Let $\nu$ be a complex measure on $(X, \mathcal{M})$. If $E \in \mathcal{M}$, define:
- $\mu_1(E) = \sup\{\sum_1^n{|v(E_j)|}:n \in N, E_1, ..., E_n$ disjoint$, E = \bigcup_1^n{E_j}\}$
- $\mu_2(E) = \sup\{\sum_1^{\infty}{|v(E_j)|}:E_1, E_2,...$ disjoint$, E = \bigcup_1^{\infty}{E_j}\}$
- $\mu_3(E) = \sup\{|\int_E{fdv}|: |f| \le 1\}$.
Prove that $\mu_1 = \mu_2 = \mu_3 = |\nu|$
This problem is exercise 21, chapter 3 from Real Analysis of Folland.
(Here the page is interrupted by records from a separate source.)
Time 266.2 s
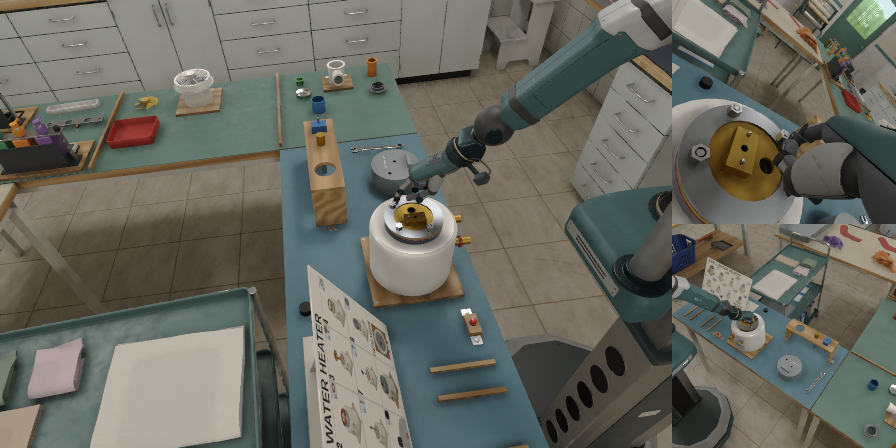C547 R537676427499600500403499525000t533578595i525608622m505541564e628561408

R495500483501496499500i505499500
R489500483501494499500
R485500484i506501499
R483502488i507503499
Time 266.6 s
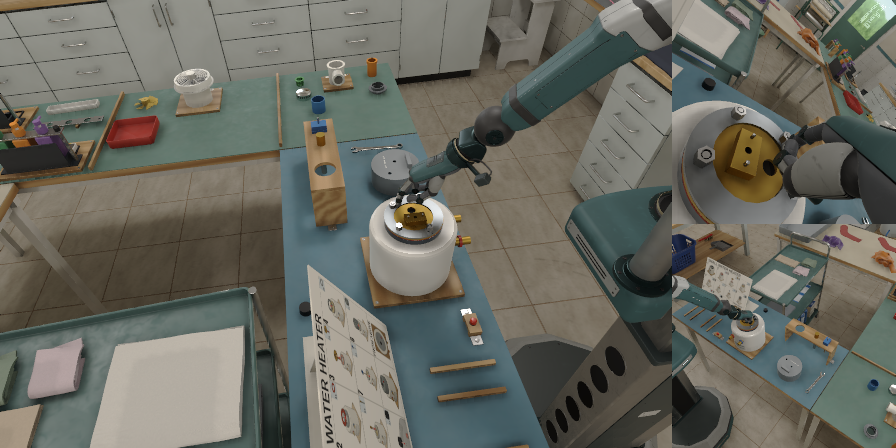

I followed the structure in his book, and up to now, I can prove that $\mu_1 \le \mu_2 \le \mu_3$ and $\mu_3 = |\nu|$. So the only point I stuck right now is to prove that $\mu_3 \le \mu_1$. I think about approximating $f$ using simple functions. But $f$ is a complex function, so the approximation is quite complicated. Anyone has any suggestion? Thanks so much for your help, I really appreciate.